シンジケート感想159・160
塩粒のような星の群れを笑う 髪まで地に繫がれしガリバー
ガリバーとは『ガリバー旅行記』のガリバーだろう。『地に繋がれし』から小人の軍隊に捕縛されたところを指しているとみられる。
危険な巨人として縛られて『髪まで』とあるように首を回すことすら封じられたガリバーにできることは、ただ空を眺めることであった。星々は巨人であろうとも以前と同じように塩粒のように見えるということに、おかしみを感じたのでは。
一般教養的な有名な話を用いることで、字数の制約内に多くの情報を入れることに成功している。

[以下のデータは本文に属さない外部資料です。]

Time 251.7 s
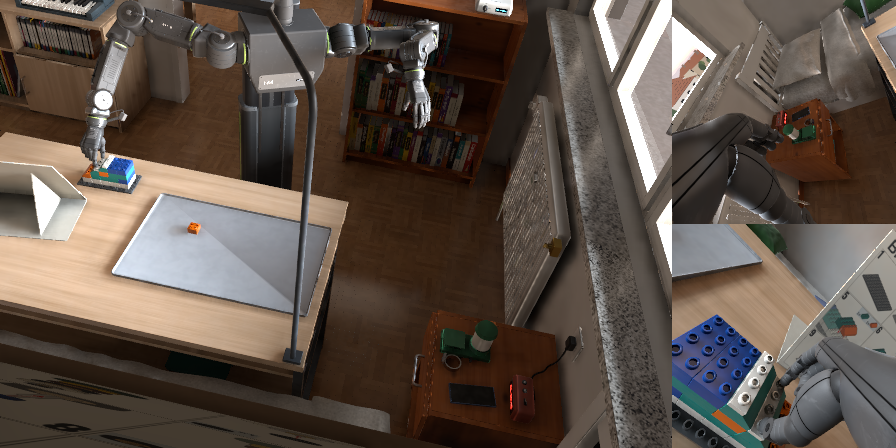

雨の中でシーソーに乗ろう把手まであおく塗られたあのシーソーに
雨の中でシーソーに乗るということに誘おうとしているが、その理由のようなものは全く描かれていない。その説明に充てることができるであろう三句から五句はシーソーが青いということを強調する内容になっている。
その理由となる内容は触れたくもないようなことなのか、二人の間では自明であり、触れる必要がないと判断されたからなのか。個人的には前者であり、『雨の中で』という、通常では屋外に出ない環境でシーソーして忘れようとしているのではないか、と思うが、根拠はない。